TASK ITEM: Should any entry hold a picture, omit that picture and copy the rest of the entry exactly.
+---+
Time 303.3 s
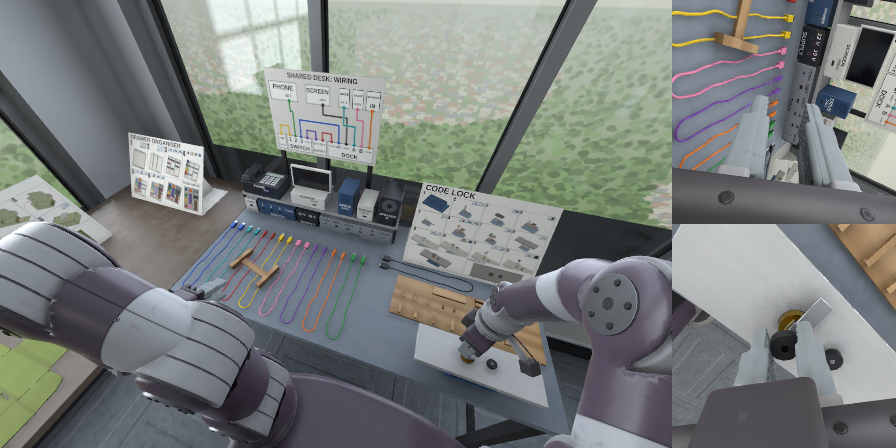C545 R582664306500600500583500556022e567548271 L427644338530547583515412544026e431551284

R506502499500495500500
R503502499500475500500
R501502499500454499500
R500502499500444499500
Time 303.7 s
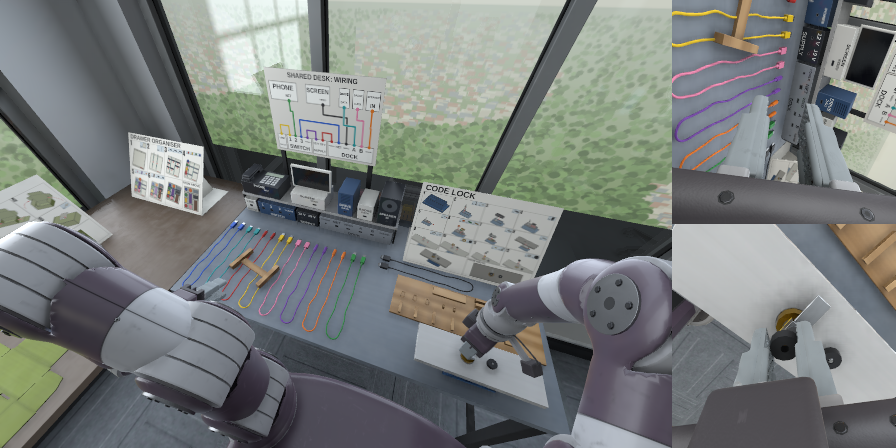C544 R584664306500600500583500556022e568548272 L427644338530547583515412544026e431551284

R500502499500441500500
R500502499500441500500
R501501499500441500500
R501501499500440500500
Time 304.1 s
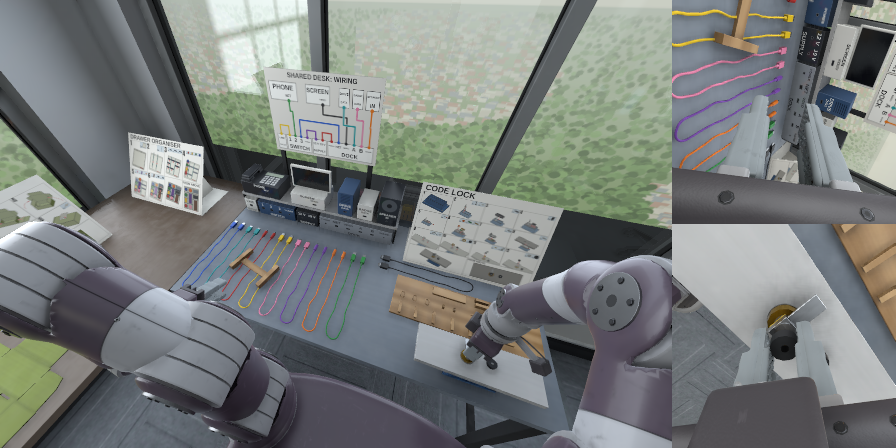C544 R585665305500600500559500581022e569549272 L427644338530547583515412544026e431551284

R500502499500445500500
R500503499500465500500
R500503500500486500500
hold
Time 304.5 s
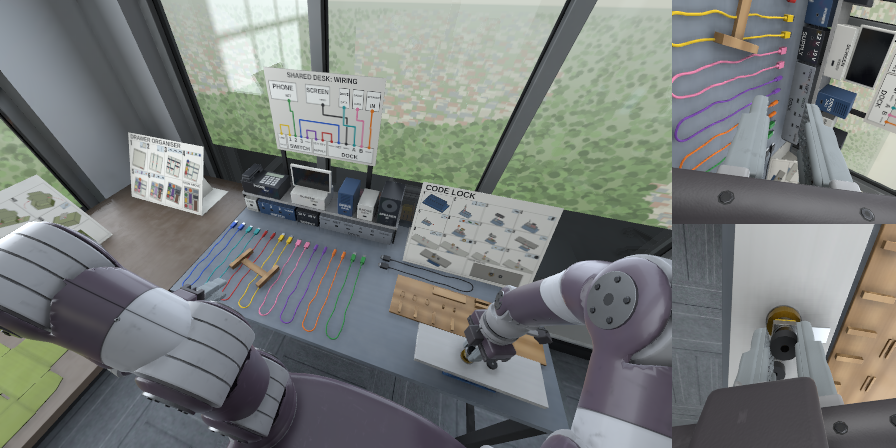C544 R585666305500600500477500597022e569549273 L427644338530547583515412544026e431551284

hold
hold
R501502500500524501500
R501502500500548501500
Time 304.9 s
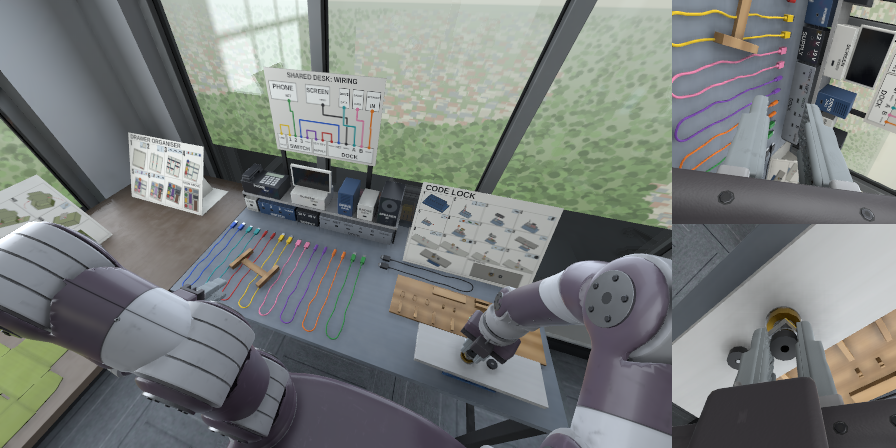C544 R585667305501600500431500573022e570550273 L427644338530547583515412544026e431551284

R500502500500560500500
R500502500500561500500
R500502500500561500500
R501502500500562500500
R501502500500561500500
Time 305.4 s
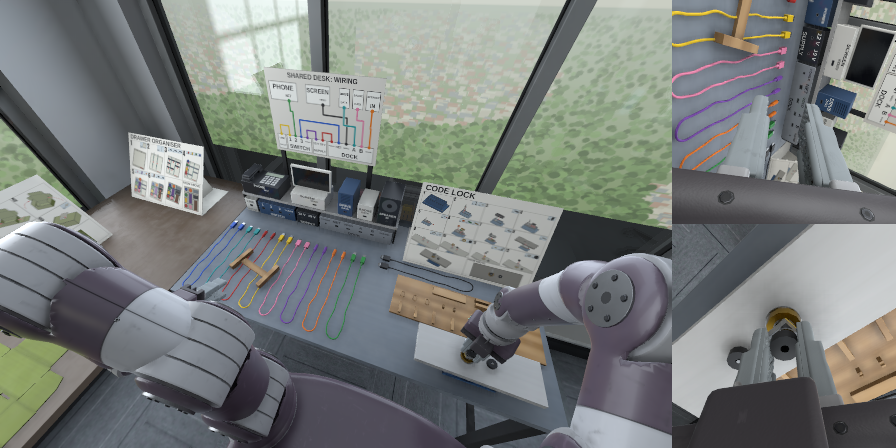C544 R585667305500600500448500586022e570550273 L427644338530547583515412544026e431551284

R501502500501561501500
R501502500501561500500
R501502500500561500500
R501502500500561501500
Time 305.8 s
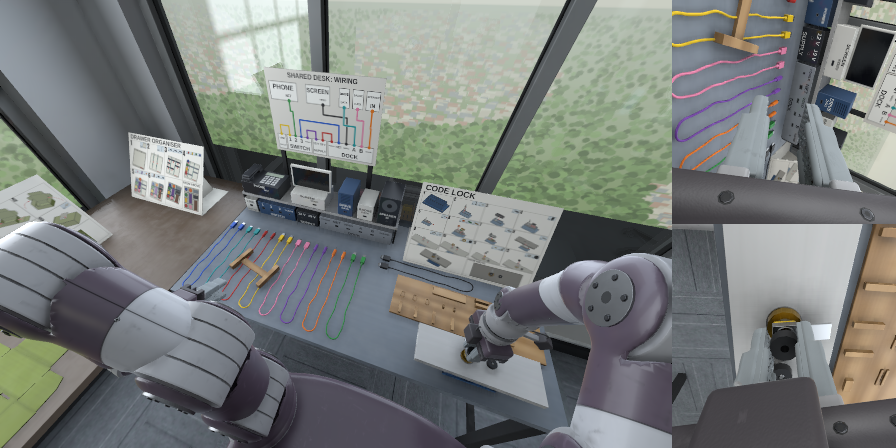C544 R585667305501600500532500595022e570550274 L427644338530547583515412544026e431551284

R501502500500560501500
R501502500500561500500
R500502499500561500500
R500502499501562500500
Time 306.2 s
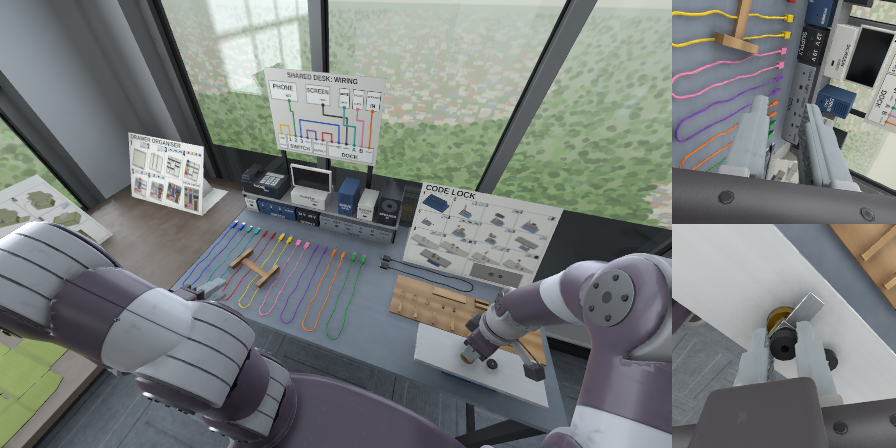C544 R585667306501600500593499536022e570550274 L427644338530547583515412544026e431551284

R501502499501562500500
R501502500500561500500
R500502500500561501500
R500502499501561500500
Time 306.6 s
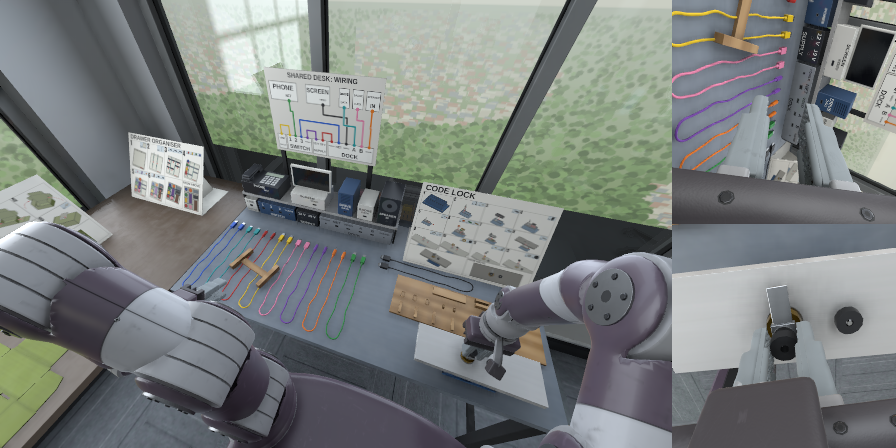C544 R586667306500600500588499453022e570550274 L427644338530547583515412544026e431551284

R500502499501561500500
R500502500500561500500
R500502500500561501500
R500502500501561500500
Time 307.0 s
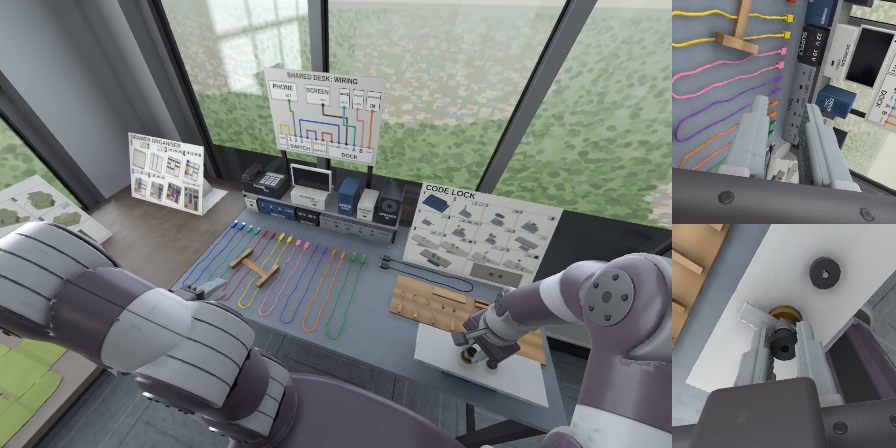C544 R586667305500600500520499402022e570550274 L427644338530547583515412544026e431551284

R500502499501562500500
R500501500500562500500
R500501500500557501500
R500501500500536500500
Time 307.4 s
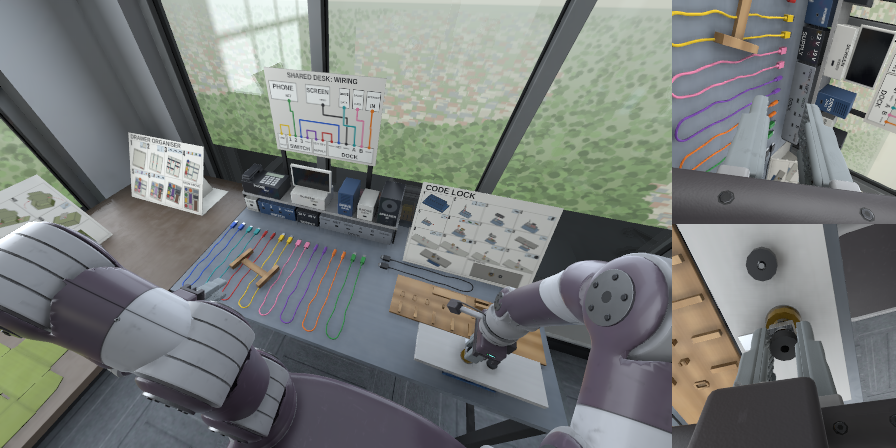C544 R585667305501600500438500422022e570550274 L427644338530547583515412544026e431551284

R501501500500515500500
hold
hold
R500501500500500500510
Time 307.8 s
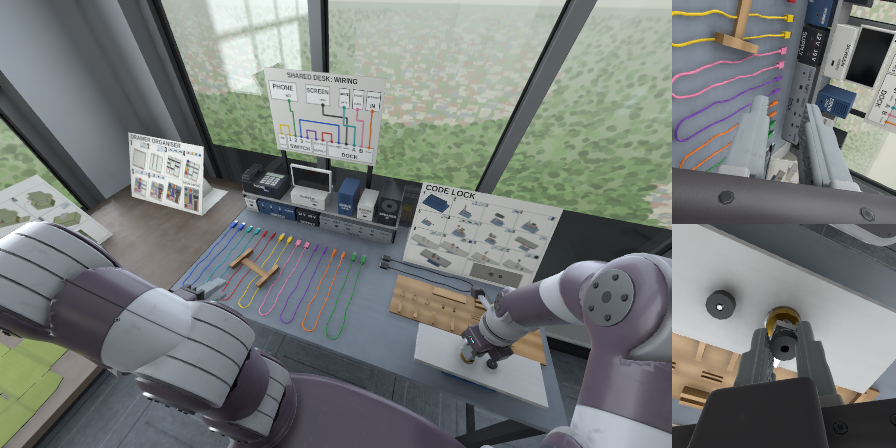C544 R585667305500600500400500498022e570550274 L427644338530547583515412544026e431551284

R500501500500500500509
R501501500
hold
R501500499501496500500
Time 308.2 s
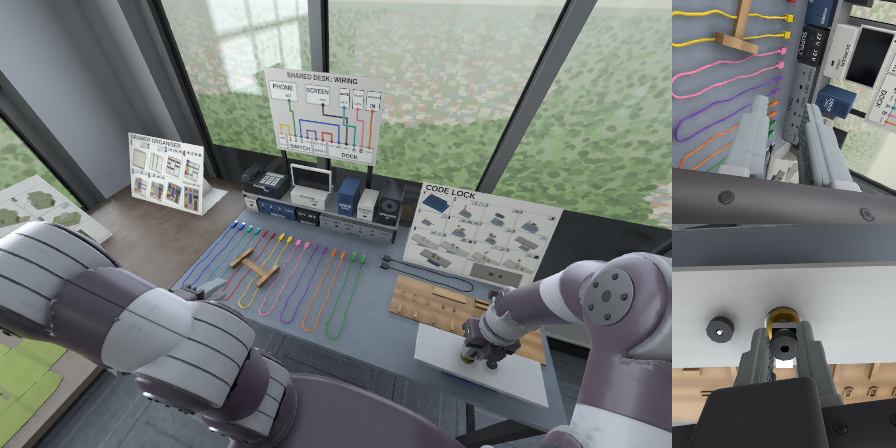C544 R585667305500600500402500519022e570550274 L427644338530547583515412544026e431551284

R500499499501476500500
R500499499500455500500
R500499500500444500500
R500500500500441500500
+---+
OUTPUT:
Time 303.3 s
C545 R582664306500600500583500556022e567548271 L427644338530547583515412544026e431551284

R506502499500495500500
R503502499500475500500
R501502499500454499500
R500502499500444499500
Time 303.7 s
C544 R584664306500600500583500556022e568548272 L427644338530547583515412544026e431551284

R500502499500441500500
R500502499500441500500
R501501499500441500500
R501501499500440500500
Time 304.1 s
C544 R585665305500600500559500581022e569549272 L427644338530547583515412544026e431551284

R500502499500445500500
R500503499500465500500
R500503500500486500500
hold
Time 304.5 s
C544 R585666305500600500477500597022e569549273 L427644338530547583515412544026e431551284

hold
hold
R501502500500524501500
R501502500500548501500
Time 304.9 s
C544 R585667305501600500431500573022e570550273 L427644338530547583515412544026e431551284

R500502500500560500500
R500502500500561500500
R500502500500561500500
R501502500500562500500
R501502500500561500500
Time 305.4 s
C544 R585667305500600500448500586022e570550273 L427644338530547583515412544026e431551284

R501502500501561501500
R501502500501561500500
R501502500500561500500
R501502500500561501500
Time 305.8 s
C544 R585667305501600500532500595022e570550274 L427644338530547583515412544026e431551284

R501502500500560501500
R501502500500561500500
R500502499500561500500
R500502499501562500500
Time 306.2 s
C544 R585667306501600500593499536022e570550274 L427644338530547583515412544026e431551284

R501502499501562500500
R501502500500561500500
R500502500500561501500
R500502499501561500500
Time 306.6 s
C544 R586667306500600500588499453022e570550274 L427644338530547583515412544026e431551284

R500502499501561500500
R500502500500561500500
R500502500500561501500
R500502500501561500500
Time 307.0 s
C544 R586667305500600500520499402022e570550274 L427644338530547583515412544026e431551284

R500502499501562500500
R500501500500562500500
R500501500500557501500
R500501500500536500500
Time 307.4 s
C544 R585667305501600500438500422022e570550274 L427644338530547583515412544026e431551284

R501501500500515500500
hold
hold
R500501500500500500510
Time 307.8 s
C544 R585667305500600500400500498022e570550274 L427644338530547583515412544026e431551284

R500501500500500500509
R501501500
hold
R501500499501496500500
Time 308.2 s
C544 R585667305500600500402500519022e570550274 L427644338530547583515412544026e431551284

R500499499501476500500
R500499499500455500500
R500499500500444500500
R500500500500441500500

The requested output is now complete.